When you do this, you are including all the interaction terms. The * indicates an interaction, as opposed to +. That might make sense unders some circumstances, for example if you are just trying to get the best model and you plan to eliminate higher-order interactions that are not significant, but usually it does more to obscure the interesting effects than to display them.

>My suspicion is that there's a large degree of
>colinearity in some of these variables that serves to
>reduce the total effect of either of a nearly colinear
>pair to an insignificant level; my hope is that
>removing one of a mostly colinear group would allow
>the other variables' possibly significant effects to
>be measured.

There may be colinearity, but the most likely problem is that you are including too many interactions, at too high a level. Inclusion of nonsignificant interaction terms often turns significant main effects into nonsignificant effects.
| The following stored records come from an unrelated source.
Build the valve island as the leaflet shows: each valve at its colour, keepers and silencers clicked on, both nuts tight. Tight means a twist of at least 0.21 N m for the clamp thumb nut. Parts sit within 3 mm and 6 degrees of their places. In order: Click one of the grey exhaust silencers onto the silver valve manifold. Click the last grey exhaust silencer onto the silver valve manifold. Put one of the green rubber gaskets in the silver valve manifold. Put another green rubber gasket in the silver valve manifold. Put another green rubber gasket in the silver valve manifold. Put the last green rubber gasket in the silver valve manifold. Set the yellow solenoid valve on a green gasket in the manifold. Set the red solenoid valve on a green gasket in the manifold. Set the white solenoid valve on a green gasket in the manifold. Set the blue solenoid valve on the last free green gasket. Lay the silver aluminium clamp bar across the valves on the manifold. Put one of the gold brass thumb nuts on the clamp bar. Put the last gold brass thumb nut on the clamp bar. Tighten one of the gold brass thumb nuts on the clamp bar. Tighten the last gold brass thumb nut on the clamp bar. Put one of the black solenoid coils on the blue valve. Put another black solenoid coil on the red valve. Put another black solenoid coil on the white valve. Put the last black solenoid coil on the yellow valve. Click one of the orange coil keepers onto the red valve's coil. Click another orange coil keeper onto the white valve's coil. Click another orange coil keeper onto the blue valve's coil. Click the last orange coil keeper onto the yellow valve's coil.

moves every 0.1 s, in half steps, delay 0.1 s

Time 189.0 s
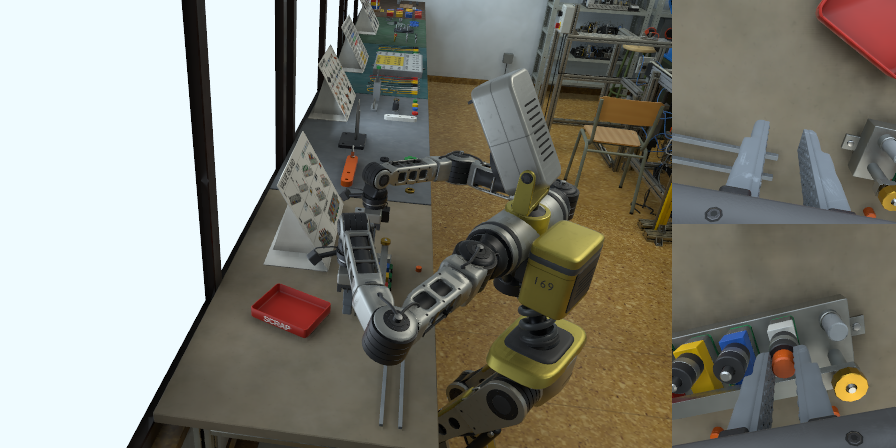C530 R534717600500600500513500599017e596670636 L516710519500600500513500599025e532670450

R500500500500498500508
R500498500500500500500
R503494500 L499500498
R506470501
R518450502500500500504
>Question 1) Is this legitimate at all? Can I do
>regression using the entire data set over only
>selected factors while ignoring others?
>(Admittedly I only just got my Bachelor's in math; the
>gaps in my knowlege here are profound and

If you select predictors on the basis of which ones are significant, then the final significance levels don't mean much, usually. Remember, 1 out of 20 will be significant at .05 even if you are using random numbers.

>Question 2) How do I go about selecting possible
>colinear explanatory variables?

If there is colinearity, then what to do about it depends on the substance of the questions you are asking. Some options are to combine variables, do some sort of factor analysis and use factors rather than variables as predictors, use the most meaningful of the variables that are colinear, or just live with it, if the substantive issues rule out the other options. (I'm sure there are other solutions that others might point out.)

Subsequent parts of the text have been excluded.